All of the forward-looking statements are qualified by the assumptions
that are stated or inherent in such forward- looking statements,
including the assumptions referred to below and elsewhere in this news
release. Although Nutrien believes that these assumptions are
reasonable, this list is not exhaustive of the factors that may affect
any of the forward-looking statements and the reader should not place an
undue reliance on these assumptions and such forward-looking statements.

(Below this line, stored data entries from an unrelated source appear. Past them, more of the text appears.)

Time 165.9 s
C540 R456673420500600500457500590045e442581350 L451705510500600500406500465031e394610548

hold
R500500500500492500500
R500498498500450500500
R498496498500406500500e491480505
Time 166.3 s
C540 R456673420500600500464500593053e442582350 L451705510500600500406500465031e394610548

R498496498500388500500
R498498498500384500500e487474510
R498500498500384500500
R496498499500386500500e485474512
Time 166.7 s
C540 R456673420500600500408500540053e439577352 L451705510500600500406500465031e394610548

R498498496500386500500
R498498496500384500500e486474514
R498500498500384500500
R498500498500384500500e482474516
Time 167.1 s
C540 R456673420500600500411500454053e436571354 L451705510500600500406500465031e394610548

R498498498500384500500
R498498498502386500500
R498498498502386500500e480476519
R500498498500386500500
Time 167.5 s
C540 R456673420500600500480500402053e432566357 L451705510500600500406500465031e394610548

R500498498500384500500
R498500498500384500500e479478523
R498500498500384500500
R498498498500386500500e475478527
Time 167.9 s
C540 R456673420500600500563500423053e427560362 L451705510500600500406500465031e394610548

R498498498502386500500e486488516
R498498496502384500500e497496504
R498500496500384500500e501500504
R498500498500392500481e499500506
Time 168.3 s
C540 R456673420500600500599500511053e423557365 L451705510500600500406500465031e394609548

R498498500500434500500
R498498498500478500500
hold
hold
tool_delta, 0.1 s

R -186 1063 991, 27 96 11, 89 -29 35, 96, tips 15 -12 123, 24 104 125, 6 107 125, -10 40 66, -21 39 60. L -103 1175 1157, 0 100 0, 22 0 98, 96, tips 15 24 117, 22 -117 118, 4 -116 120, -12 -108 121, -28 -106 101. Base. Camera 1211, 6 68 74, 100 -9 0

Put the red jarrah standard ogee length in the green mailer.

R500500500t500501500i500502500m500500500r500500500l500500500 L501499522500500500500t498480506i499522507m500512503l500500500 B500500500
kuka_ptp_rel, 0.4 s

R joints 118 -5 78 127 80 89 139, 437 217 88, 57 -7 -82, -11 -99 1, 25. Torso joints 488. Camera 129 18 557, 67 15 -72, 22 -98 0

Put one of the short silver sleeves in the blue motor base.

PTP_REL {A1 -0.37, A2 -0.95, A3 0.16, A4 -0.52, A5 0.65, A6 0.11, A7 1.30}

The additional key assumptions that have been made include, among other
things, assumptions with respect to Nutrien's ability to successfully
integrate and realize the anticipated benefits of its already completed
and future acquisitions, and that we will be able to implement our
standards, controls, procedures and policies at any acquired businesses
to realize the expected synergies; that future business, regulatory and
industry conditions will be within the parameters expected by Nutrien,
including with respect to prices, margins, demand, supply, product
availability, supplier agreements, availability and cost of labor and
interest, exchange and effective tax rates; the completion of our
expansion projects on schedule, as planned and on budget; assumptions
with respect to global economic conditions and the accuracy of our
market outlook expectations for 2019 and in the future (including as
outlined under “Market Outlook” and on page 62 of our 2018 Annual
Report); the adequacy of our cash generated from operations and our
ability to access our credit facilities or capital markets for
additional sources of financing; our ability to identify suitable
candidates for acquisitions and divestitures and negotiate acceptable
terms; ability to maintain investment grade rating and achieve our
performance targets; assumptions in respect of our ability to sell
equity positions, including the ability to find suitable buyers at
expected prices and successfully complete such transactions in a timely
manner; the receipt, on time, of all necessary permits, utilities and
project approvals with respect to our expansion projects and that we
will have the resources necessary to meet the projects’ approach.
Events or circumstances that could cause actual results to differ
materially from those in the forward-looking statements include, but are
not limited to: general global economic, market and business conditions;
the failure to successfully integrate and realize the expected synergies
associated with the merger, including within the expected timeframe;
weather conditions, including impacts from regional flooding and/or
drought conditions; crop planted acreage, yield and prices; the supply
and demand and price levels for our products; governmental and
regulatory requirements and actions by governmental authorities,
including changes in government policy, government ownership
requirements, changes in environmental, tax and other laws or
regulations and the interpretation thereof; political risks, including
civil unrest, actions by armed groups or conflict and malicious acts
including terrorism; the occurrence of a major environmental or safety
incident; innovation and security risks related to our systems; the
inability to find suitable buyers for our equity positions and
counterparty and transaction risk associated therewith; regional natural
gas supply restrictions; counterparty and sovereign risk; delays in
completion of turnarounds at our major facilities; gas supply
interruptions at our Egyptian and Argentinian facilities; any
significant impairment of the carrying value of certain assets; risks
related to reputational loss; certain complications that may arise in
our mining processes; the ability to attract, engage and retain skilled
employees and strikes or other forms of work stoppages; and other risk
factors detailed from time to time in Nutrien reports filed with the
Canadian securities regulators and the Securities and Exchange
Commission in the United States.
Nutrien disclaims any intention or obligation to update or revise any
forward-looking statements in this document as a result of new
information or future events, except as may be required under applicable
US federal securities laws or applicable Canadian securities legislation.